THE LADIES—GOD BLESS THEM,—Are trying to revive the Soldiers’ Aid Society in this place, to its former usefulness.  They have organized a course of lectures, and as the first announcement, Mr. Edwards will deliver a Lecture next Monday evening.  The admittance is only 10 cents, and in view of the purpose to which it will be appropriated, it would not be dear at ten times ten cents.  Turn out, and give the Society (and the Soldiers) a “benefit” worth having.—Ib.

— The “Prescott Journal” says that the Festival of the Soldiers Aid Society recently held there received $60,00 [$60.00].  Good for Prescott.  She has always been foremost in furnishing men and money, to aid in putting down this most dammable [sic] rebellion.

— The subscription received by C. H. STAPLES, for the Chicago Sanitary Commission, from the people of this village and neighboring towns, already amounts to about $50,00 [$50.00].  This is doing well.  The sum will probably reach a higher figure before it is forwarded.  All wishing to give to the aid of our sick and wounded soldiers can leave their donations with MR. STAPLES.

Prospect of an Indian War.

The Sioux City “Register” of the 24th inst., says it has reliable information that a general Indian war is in contemplation on the opening of spring.  The intelligence comes directly from Fort Pierre and the different Indian rendezvous on the Red River of the North, Platte, and Upper Missouri.  Persons more or less connected with the Indians, and whose opportunities for knowing are unquestioned, concur in the representation that preparations for a combined movement of all the principal tribes are being made on an extensive scale.  The “Register” thinks the danger imminent, and recommends that speedy and vigorous measures be taken for defense.

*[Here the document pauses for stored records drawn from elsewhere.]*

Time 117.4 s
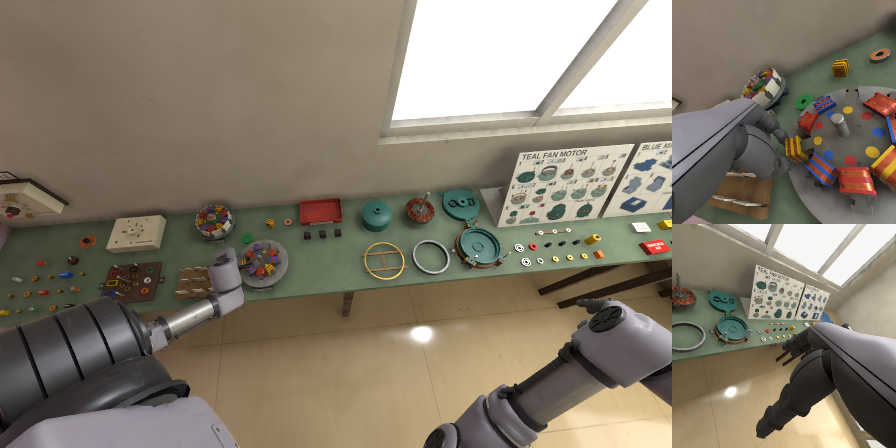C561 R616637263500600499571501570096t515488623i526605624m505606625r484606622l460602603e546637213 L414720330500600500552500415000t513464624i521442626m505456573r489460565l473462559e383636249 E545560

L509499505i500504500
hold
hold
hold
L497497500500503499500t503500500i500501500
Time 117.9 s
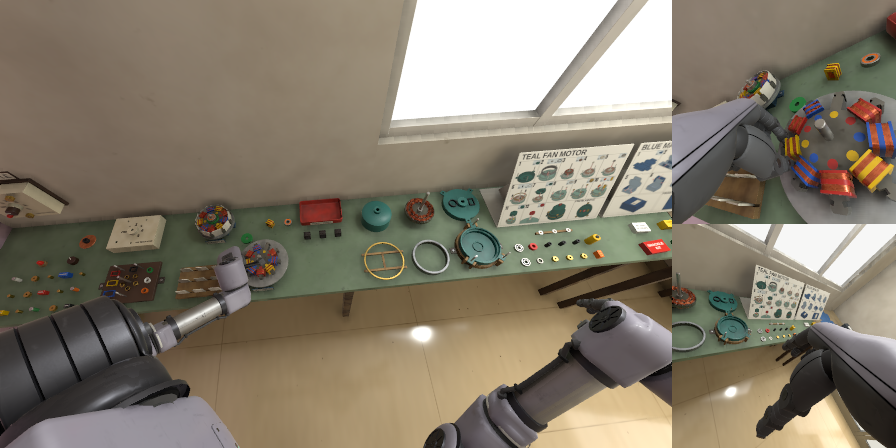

1.  Arthur L. Cox, from River Falls, is currently the 1st lieutenant of Company A, 30th Wisconsin Infantry.
2.  Joshua D. Brown, from Maiden Rock, was a sergeant in Company A of the 20th Wisconsin Infantry.
3.  Alonzo Goss was not a soldier.
4.  The Battle of Prairie Grove took place on December 7, 1862. The Roster of Wisconsin Volunteers for Company A of the 20th Wisconsin Infantry states that William Riley, from Maiden Rock, was “killed in action, Dec. 7, ’62, Prairie Grove, Ark.”